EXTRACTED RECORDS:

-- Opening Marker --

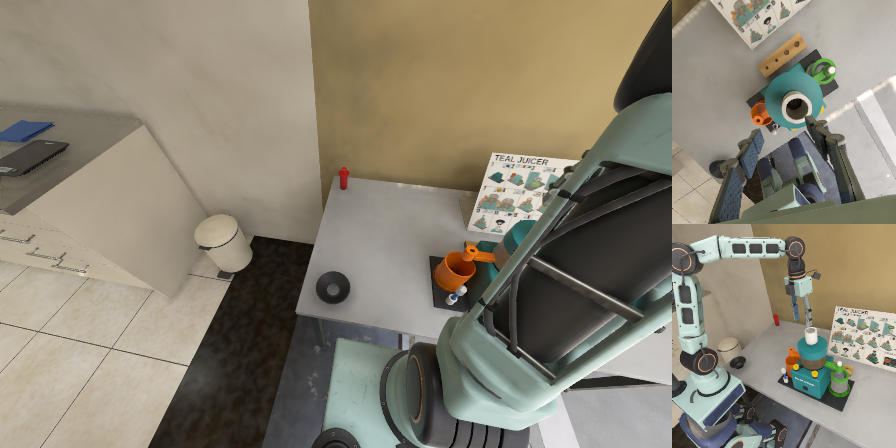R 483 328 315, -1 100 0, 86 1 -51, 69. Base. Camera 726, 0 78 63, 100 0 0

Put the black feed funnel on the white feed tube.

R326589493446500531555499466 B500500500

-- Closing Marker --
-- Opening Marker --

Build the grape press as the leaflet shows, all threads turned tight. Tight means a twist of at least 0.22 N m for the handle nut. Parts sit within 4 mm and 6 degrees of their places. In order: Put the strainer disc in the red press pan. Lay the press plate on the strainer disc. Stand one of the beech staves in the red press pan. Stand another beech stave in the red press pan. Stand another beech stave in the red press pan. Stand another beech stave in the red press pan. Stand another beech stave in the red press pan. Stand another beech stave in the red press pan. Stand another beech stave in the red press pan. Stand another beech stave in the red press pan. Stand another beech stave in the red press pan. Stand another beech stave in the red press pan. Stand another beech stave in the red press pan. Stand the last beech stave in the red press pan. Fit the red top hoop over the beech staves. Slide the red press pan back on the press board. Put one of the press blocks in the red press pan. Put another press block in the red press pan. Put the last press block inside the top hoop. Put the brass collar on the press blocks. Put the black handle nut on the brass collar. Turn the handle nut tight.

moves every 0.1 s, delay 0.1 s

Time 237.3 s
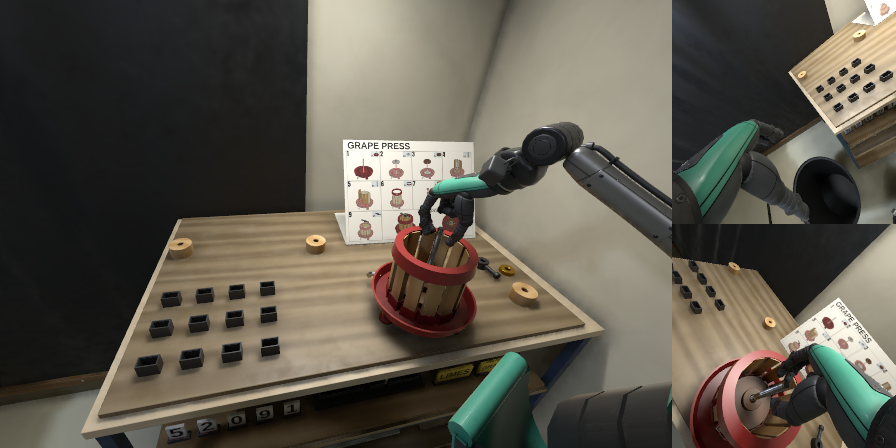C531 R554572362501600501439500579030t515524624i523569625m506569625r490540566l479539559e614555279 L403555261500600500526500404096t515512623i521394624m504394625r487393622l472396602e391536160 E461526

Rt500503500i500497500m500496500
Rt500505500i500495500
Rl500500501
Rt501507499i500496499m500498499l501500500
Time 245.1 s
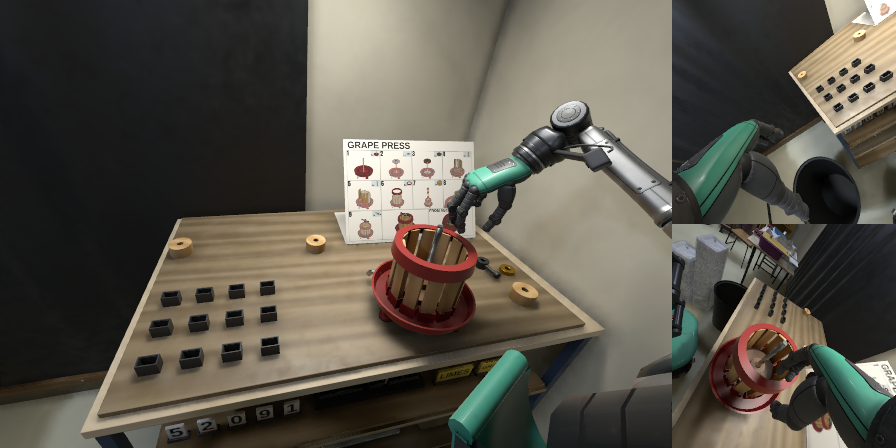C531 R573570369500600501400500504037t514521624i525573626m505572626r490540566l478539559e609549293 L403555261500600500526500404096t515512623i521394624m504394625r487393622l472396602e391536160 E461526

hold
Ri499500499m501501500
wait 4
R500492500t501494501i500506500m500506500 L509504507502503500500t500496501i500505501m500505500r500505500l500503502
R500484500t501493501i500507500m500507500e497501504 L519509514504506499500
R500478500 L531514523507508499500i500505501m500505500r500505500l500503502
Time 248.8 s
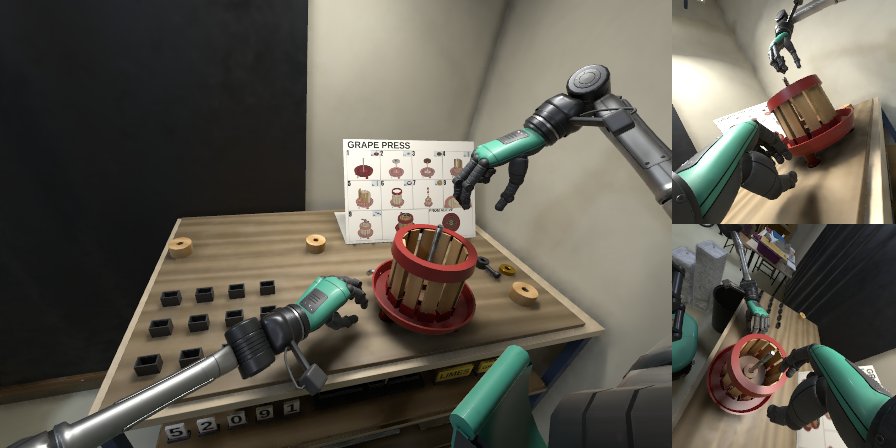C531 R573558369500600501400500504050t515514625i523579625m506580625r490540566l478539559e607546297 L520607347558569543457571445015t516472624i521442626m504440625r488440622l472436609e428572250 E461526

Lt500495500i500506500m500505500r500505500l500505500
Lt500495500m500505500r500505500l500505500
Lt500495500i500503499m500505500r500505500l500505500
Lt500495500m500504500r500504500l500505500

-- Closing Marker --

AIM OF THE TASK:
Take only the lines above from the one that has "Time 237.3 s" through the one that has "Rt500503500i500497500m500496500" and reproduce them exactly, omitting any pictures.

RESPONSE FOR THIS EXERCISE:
Time 237.3 s
C531 R554572362501600501439500579030t515524624i523569625m506569625r490540566l479539559e614555279 L403555261500600500526500404096t515512623i521394624m504394625r487393622l472396602e391536160 E461526

Rt500503500i500497500m500496500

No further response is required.